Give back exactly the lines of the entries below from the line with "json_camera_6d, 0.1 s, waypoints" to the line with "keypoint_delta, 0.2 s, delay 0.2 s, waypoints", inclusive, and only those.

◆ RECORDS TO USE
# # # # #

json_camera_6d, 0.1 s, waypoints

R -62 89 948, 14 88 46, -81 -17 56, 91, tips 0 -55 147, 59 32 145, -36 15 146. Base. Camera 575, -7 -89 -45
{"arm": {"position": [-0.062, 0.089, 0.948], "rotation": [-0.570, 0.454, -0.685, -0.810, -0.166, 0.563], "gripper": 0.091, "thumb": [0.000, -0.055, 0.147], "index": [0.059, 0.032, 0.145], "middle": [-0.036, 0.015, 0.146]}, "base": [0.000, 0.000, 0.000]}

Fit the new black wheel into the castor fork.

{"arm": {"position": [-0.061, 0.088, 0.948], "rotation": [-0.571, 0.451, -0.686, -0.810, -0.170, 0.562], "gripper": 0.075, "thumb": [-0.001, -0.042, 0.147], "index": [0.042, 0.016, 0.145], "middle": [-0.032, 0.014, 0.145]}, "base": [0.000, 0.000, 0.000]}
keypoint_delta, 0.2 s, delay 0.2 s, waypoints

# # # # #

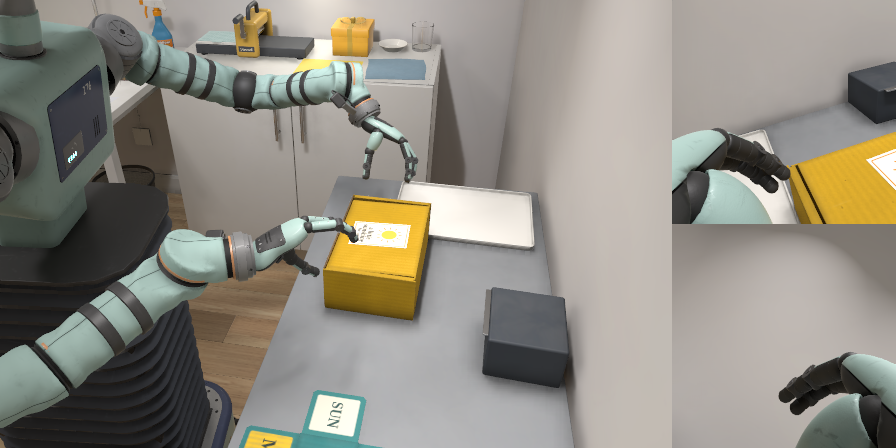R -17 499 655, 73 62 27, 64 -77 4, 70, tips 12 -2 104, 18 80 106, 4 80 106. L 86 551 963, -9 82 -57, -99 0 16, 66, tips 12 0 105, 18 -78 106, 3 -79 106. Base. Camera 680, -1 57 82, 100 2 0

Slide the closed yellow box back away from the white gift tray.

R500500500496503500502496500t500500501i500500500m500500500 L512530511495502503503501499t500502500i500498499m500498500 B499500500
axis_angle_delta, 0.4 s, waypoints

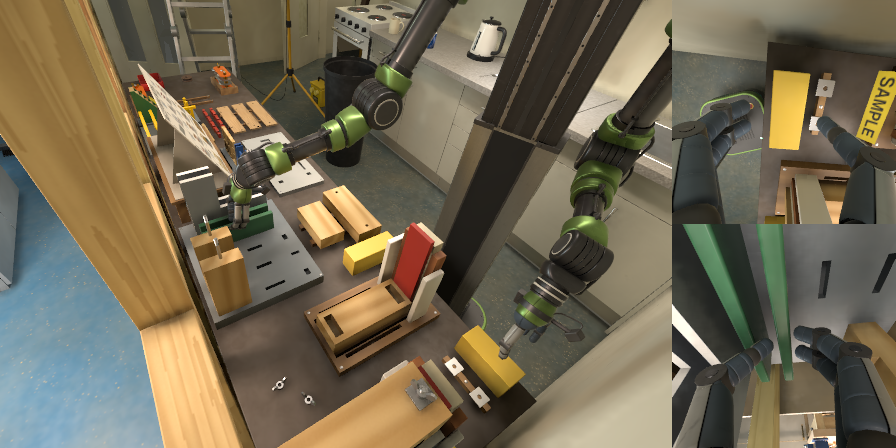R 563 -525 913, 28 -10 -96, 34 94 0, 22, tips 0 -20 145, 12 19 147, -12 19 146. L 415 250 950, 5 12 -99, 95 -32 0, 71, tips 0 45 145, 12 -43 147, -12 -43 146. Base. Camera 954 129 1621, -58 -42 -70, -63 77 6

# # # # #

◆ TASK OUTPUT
json_camera_6d, 0.1 s, waypoints

R -62 89 948, 14 88 46, -81 -17 56, 91, tips 0 -55 147, 59 32 145, -36 15 146. Base. Camera 575, -7 -89 -45
{"arm": {"position": [-0.062, 0.089, 0.948], "rotation": [-0.570, 0.454, -0.685, -0.810, -0.166, 0.563], "gripper": 0.091, "thumb": [0.000, -0.055, 0.147], "index": [0.059, 0.032, 0.145], "middle": [-0.036, 0.015, 0.146]}, "base": [0.000, 0.000, 0.000]}

Fit the new black wheel into the castor fork.

{"arm": {"position": [-0.061, 0.088, 0.948], "rotation": [-0.571, 0.451, -0.686, -0.810, -0.170, 0.562], "gripper": 0.075, "thumb": [-0.001, -0.042, 0.147], "index": [0.042, 0.016, 0.145], "middle": [-0.032, 0.014, 0.145]}, "base": [0.000, 0.000, 0.000]}
keypoint_delta, 0.2 s, delay 0.2 s, waypoints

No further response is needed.